Correspondance de Voltaire/1772/Lettre 8564

Correspondance : année 1772GarnierŒuvres complètes de Voltaire, tome 48 (p. 115-116).
8564. — À M. LE COMTE D’ARGENTAL[1].
22 juin.

J’ai reçu enfin deux consolations de mon cher ange, du 15 et du 16. Vous savez que l’avocat polonais, qui d’abord avait été pour impression de son factum[2], et qui s’était ensuite réservé pour l’audience, voulait absolument différer cette audience même ; vous savez avec quel zèle il retravaillait son mémoire. Il est infiniment soulagé d’apprendre vos sages résolutions, et il vous supplie de vouloir bien lui renvoyer le factum, tel qu’on devait le prononcer en dernier lieu après avoir passé par l’étamine des réviseurs. Vous avez été véritablement ange gardien dans toute cette affaire, et vous mettrez le comble à vos bontés en me renvoyant sans délai ce factum, auquel on aura tout le temps de travailler.
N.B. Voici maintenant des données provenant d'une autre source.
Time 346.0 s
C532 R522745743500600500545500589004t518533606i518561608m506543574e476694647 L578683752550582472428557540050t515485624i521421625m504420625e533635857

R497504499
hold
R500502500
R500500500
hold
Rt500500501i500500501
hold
Je réponds à la lettre du 16 que je suis comme un homme mort, dont chacun s’approprie les meubles et en fait ce qu’il veut. Figurez-vous qu’on fait actuellement quatre éditions de mes sottises, sans que je m’en mêle, sans qu’on me consulte. Les Cramer mêmes ont inséré dans leur recueil bien des choses qui ne sont pas de moi : on me mutile, on m’estropie à Paris et dans le pays étranger. Je n’avais envoyé qu’à M. le maréchal de Richelieu les Cabales, apparemment quelqu’un de ses secrétaires s’en est emparé. On me mande qu’on les a imprimées indignement : c’est ma destinée ; il faut la subir.

Lekain m’écrit qu’il pourra venir au mois de septembre ; il sera le très-bien venu et le très-bien reçu, et il pourra gagner quelque argent à la Comédie de Genève. S’il veut jouer Tancrède, Zaïre, Alzire, Mérope, Sémiramis, etc., il trouvera des actrices qui pourront un peu le seconder.

Vous ne me parlez point de la mort de Mme la duchesse d’Aiguillon. Vous ne me dites point si M. le maréchal de Richelieu revient, et vous ne me dites point qui a l’administration de la Corse. Tout cela n’eût coûté qu’un mot dans votre aimable lettre ; mais, je vous en prie, envoyez-moi le plaidoyer de notre avocat.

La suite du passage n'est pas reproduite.